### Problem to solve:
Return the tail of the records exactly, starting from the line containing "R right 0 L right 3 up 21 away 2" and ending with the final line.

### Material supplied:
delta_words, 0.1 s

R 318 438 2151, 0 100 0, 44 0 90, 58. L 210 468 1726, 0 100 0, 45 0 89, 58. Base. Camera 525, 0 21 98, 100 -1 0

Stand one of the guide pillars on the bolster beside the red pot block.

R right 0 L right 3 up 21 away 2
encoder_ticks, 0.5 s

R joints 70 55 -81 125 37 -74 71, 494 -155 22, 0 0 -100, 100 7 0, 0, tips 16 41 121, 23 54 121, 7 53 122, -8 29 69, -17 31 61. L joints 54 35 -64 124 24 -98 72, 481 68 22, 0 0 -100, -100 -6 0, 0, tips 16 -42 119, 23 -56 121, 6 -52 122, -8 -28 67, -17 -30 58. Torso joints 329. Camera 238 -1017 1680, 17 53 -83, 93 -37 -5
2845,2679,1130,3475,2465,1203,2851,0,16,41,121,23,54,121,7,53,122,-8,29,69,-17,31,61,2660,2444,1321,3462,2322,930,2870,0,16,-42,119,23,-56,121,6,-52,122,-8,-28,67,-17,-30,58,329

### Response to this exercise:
R right 0 L right 3 up 21 away 2
encoder_ticks, 0.5 s

R joints 70 55 -81 125 37 -74 71, 494 -155 22, 0 0 -100, 100 7 0, 0, tips 16 41 121, 23 54 121, 7 53 122, -8 29 69, -17 31 61. L joints 54 35 -64 124 24 -98 72, 481 68 22, 0 0 -100, -100 -6 0, 0, tips 16 -42 119, 23 -56 121, 6 -52 122, -8 -28 67, -17 -30 58. Torso joints 329. Camera 238 -1017 1680, 17 53 -83, 93 -37 -5
2845,2679,1130,3475,2465,1203,2851,0,16,41,121,23,54,121,7,53,122,-8,29,69,-17,31,61,2660,2444,1321,3462,2322,930,2870,0,16,-42,119,23,-56,121,6,-52,122,-8,-28,67,-17,-30,58,329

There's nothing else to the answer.